The application of additional group operation \(\circ^{\left( k \right)}\) leads to homomorphic representation of group elements \(S(a_{1} ,a_{2} ,...,a_{l} )\,\mathop{\longrightarrow}\limits^{{ \circ^{\left( k \right)} }}\,S(a_{1} ,a_{2} ,...,a_{k} ,\alpha_{k + 1} ,...,\alpha_{l} ) = S^{(k)}\).

We apply inverse homomorphic transformation for the inverse and direct elements \(S_{1}^{ - (k)}\), \(S_{2}^{(k)}\) of the group for the calculation in group with left inverse element \(S_{1}^{ - (n) \circ }\).
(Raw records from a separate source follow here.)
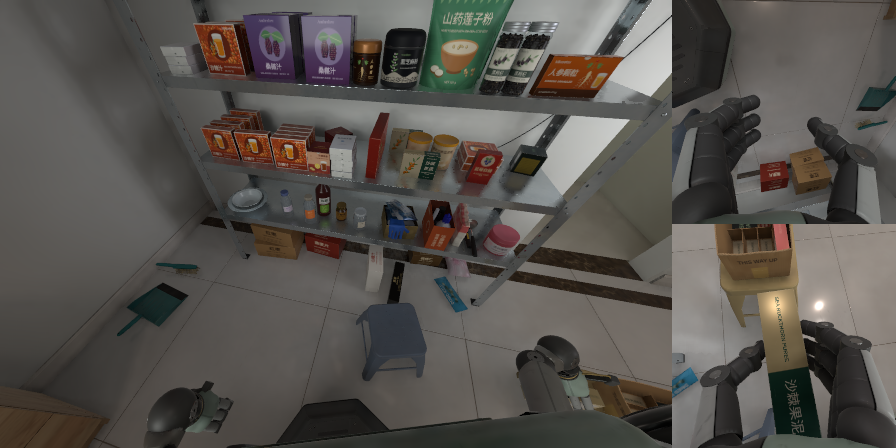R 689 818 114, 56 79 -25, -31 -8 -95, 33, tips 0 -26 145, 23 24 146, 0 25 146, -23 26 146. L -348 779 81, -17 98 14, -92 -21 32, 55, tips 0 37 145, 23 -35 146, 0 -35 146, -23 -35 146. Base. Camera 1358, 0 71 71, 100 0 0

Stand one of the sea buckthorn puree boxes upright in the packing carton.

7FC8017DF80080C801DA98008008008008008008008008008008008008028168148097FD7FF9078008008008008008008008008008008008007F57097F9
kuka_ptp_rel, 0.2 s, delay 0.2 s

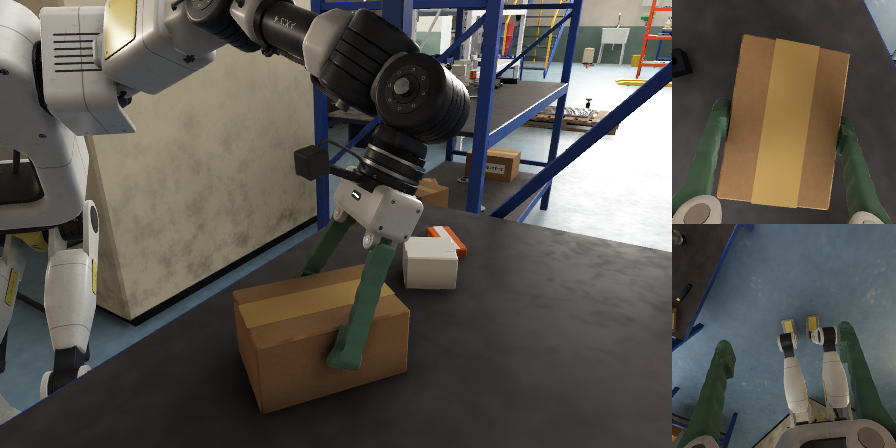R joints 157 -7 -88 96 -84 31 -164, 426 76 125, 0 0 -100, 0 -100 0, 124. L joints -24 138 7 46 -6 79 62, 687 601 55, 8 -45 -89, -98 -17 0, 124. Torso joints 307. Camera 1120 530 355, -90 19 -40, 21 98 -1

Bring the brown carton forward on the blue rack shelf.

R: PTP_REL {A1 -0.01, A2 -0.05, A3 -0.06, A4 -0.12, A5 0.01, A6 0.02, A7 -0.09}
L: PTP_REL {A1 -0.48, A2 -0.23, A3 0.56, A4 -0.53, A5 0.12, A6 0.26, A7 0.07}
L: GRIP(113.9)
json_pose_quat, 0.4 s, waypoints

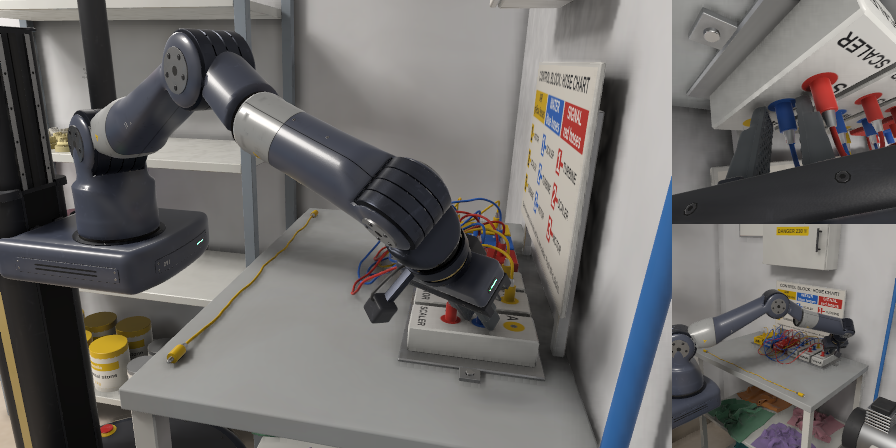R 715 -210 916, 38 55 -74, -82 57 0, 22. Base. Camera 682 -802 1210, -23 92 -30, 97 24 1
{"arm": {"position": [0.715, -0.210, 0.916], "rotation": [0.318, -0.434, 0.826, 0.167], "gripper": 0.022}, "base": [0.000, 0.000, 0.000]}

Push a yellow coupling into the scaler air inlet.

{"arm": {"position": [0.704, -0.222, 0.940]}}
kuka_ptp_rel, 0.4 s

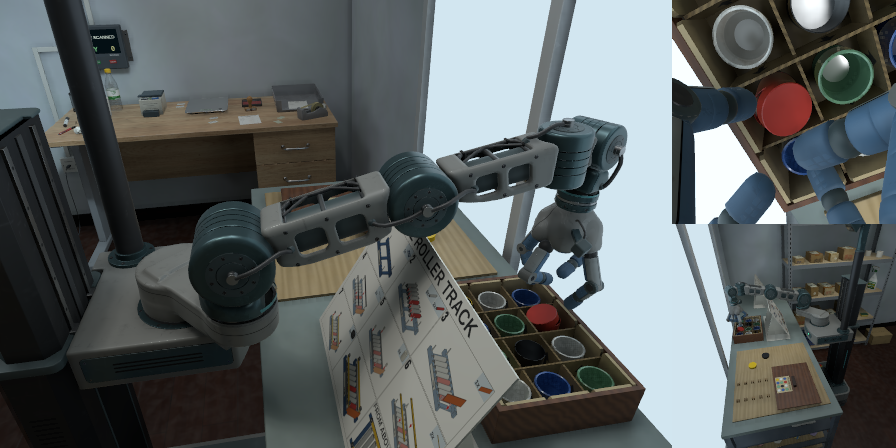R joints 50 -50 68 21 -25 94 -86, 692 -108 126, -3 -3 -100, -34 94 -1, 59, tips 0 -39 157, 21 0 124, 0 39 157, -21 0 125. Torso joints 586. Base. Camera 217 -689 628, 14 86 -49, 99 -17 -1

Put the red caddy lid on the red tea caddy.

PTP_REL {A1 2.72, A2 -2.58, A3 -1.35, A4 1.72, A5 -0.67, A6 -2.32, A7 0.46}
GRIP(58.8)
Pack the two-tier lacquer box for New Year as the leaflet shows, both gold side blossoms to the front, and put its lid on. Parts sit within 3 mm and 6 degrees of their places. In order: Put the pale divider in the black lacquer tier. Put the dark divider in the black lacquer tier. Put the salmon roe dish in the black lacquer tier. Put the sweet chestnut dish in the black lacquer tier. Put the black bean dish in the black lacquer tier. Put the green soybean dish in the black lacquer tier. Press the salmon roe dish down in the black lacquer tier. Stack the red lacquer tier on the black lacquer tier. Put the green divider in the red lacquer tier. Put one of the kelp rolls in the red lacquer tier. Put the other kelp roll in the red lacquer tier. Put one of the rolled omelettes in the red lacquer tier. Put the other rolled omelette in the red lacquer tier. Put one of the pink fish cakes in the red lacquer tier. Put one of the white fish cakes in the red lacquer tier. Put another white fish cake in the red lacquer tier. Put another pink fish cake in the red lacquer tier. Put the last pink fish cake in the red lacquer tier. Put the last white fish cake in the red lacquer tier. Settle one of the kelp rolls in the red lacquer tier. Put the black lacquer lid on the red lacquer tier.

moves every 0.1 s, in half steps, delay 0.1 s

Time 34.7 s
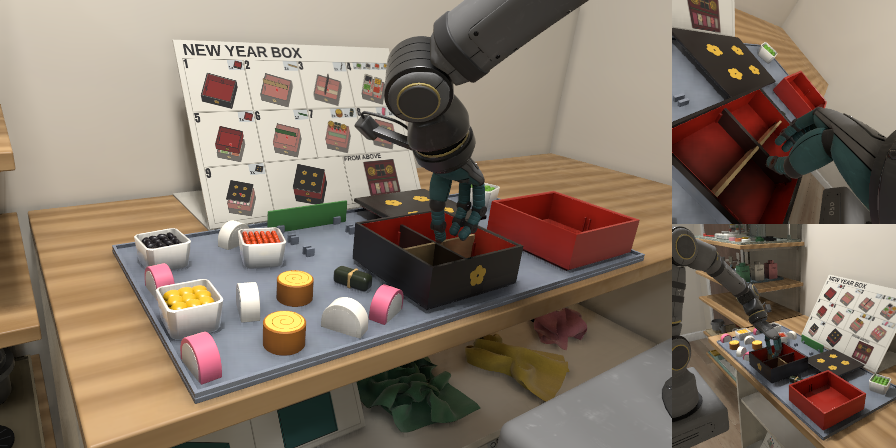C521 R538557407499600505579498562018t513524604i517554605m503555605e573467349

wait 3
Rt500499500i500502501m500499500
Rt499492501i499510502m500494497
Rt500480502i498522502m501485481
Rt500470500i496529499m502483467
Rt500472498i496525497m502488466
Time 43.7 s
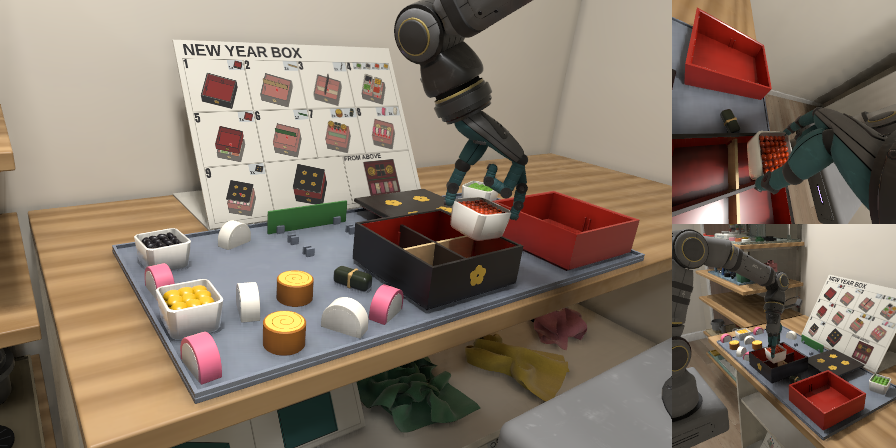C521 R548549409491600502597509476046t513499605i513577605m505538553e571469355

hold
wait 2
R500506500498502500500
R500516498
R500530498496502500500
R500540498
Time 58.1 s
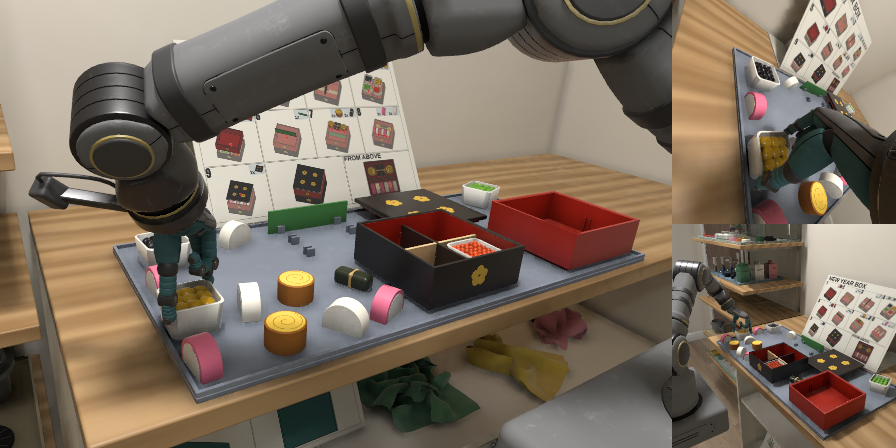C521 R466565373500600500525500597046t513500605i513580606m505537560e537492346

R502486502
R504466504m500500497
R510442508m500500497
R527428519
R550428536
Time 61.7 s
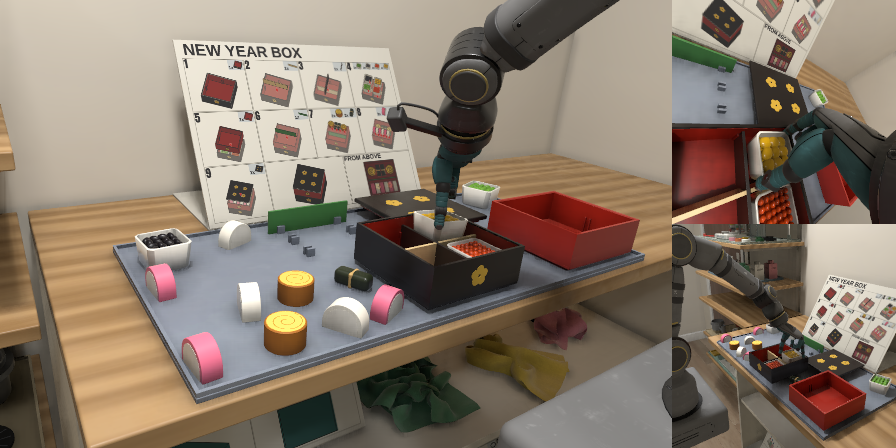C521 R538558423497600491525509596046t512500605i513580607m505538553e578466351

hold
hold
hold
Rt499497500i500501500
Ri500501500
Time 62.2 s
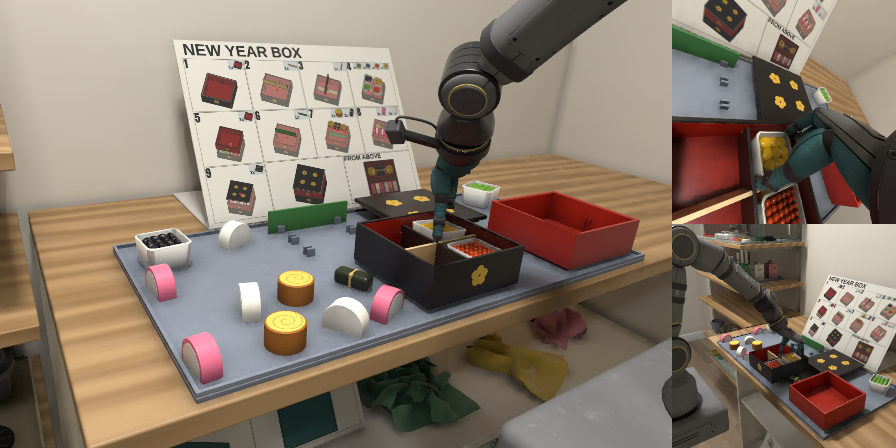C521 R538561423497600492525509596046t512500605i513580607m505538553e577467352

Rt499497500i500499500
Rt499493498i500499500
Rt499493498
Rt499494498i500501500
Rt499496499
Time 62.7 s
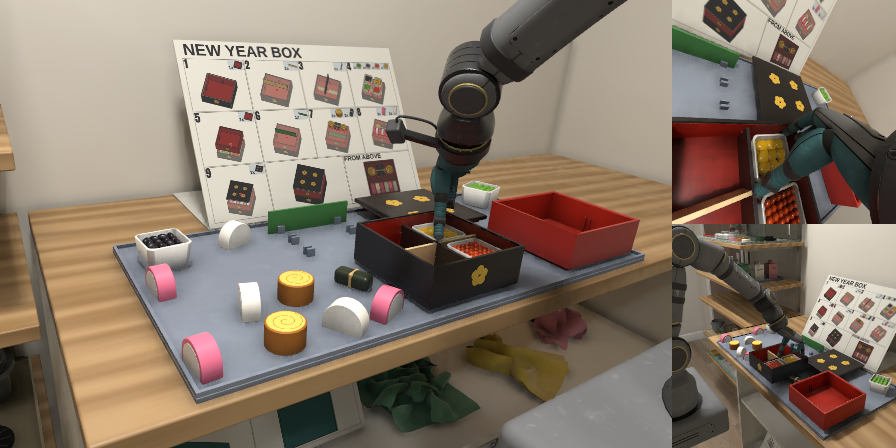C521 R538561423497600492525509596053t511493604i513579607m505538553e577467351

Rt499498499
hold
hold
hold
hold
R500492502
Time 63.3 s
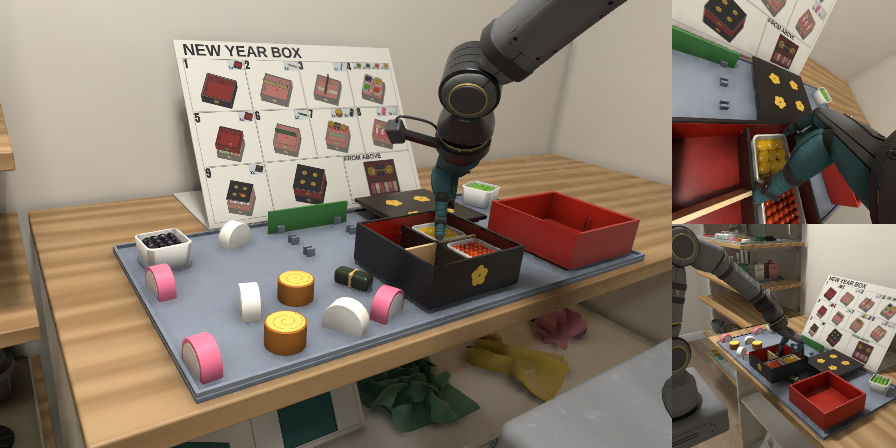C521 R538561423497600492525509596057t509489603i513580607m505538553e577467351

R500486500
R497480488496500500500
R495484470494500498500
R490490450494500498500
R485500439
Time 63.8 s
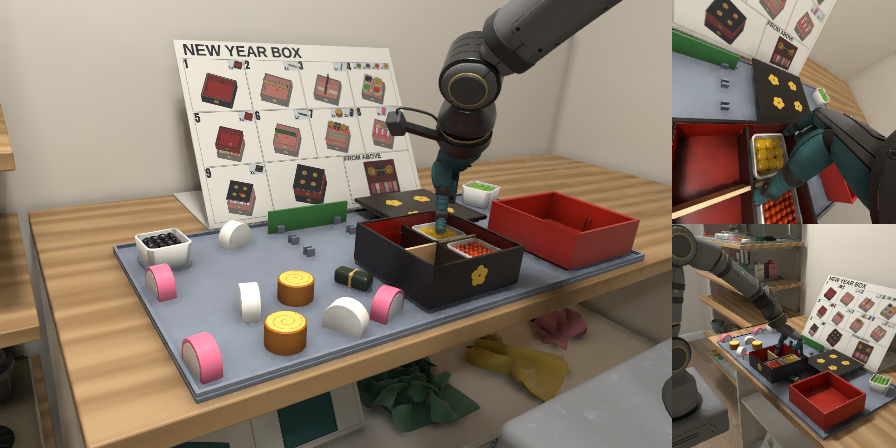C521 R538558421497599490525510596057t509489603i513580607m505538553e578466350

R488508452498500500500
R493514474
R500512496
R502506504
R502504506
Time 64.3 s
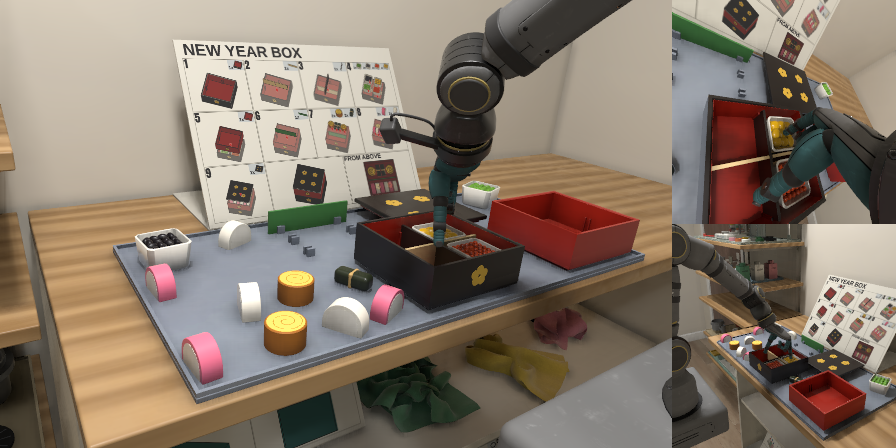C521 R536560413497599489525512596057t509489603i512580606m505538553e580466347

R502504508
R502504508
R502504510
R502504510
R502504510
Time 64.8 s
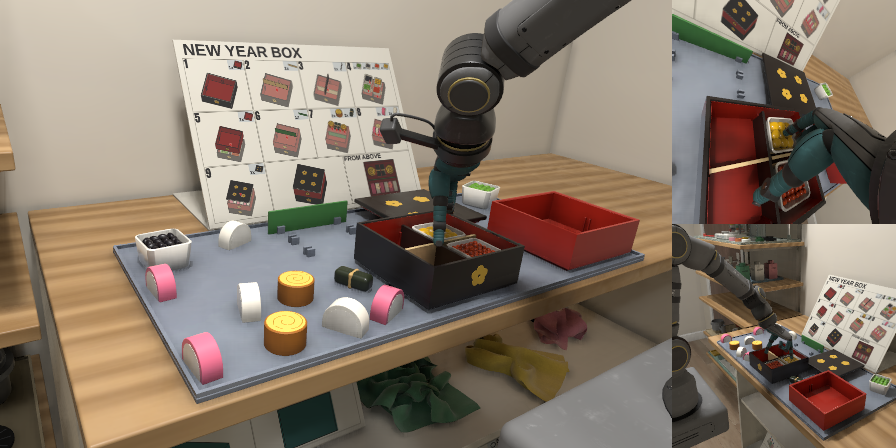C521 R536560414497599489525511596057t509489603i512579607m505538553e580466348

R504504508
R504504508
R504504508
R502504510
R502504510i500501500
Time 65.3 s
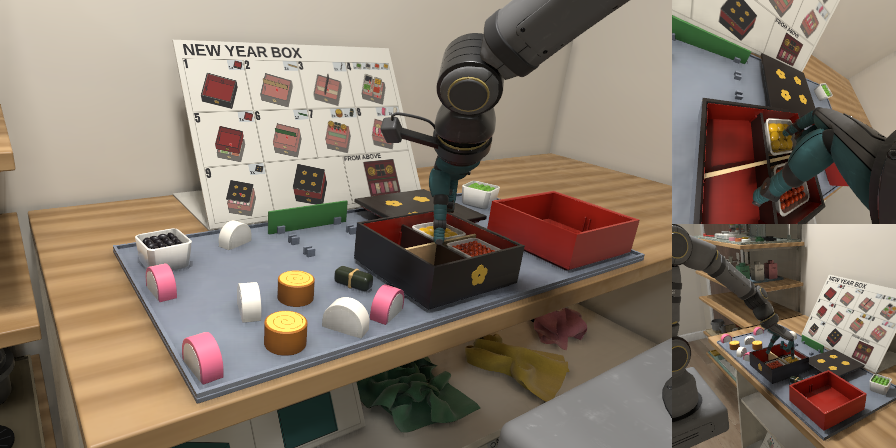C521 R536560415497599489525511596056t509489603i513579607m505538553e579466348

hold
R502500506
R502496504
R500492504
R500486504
\(S_{3} = S_{1}^{ - (k) \circ } \cdot S_{2}^{(k) \circ }\) For \(S_{1}^{ - (k)}\) we have:

\(S^{ - (k) \circ } = S^{ \circ } (a_{1} ,a_{2} ,...,a_{k} ,\alpha_{k + 1} ,...,\alpha_{l} ) = S(\alpha_{1} ,...,\alpha_{k} ,\alpha_{k + 1} ,...,\alpha_{l} )\), where

$$ \alpha_{1} = a_{1} ,\alpha_{2} = a_{2} + a_{1}^{2} a_{1} ,...\alpha_{k} = a_{k} + a_{k - 1}^{2} a_{1} + ...,a_{l}^{{2^{k - 1} }} a_{k - 1} . $$

and for \(S_{2}^{(k)}\) respectively to \(S_{3} = S_{1}^{ - (k) \circ } \cdot S_{2}^{(k) \circ }\) we get

$$ S^{(k) \circ } = S^{ \circ } (b_{1} ,b_{2} ,...,b_{k} ,\beta_{k + 1} ,...,\beta_{l} ) = S(\beta_{1} ,...,\beta_{k} ,\beta_{k + 1} ,...,\beta_{l} ) $$

$$ \begin{gathered} \beta_{1} = b_{1} ,\beta_{2} = b_{2} + a_{1}^{2} \left( {b_{1} + a_{1} } \right),... \hfill \\ \beta_{k} = b_{k} + a_{k - 1}^{2} \left( {b_{1} + a_{1} } \right) + ...,a_{l}^{{2^{k - 1} }} \left( {b_{k - 1} + a_{k - 1} } \right). \hfill \\ \end{gathered} $$

Homomorphic transformations for \(S^{ - (k) \circ }\), \(S^{(k) \circ }\) are needed to for not breaking the group operation when calculating the elements of the group \(A_{l} (n,\theta )\).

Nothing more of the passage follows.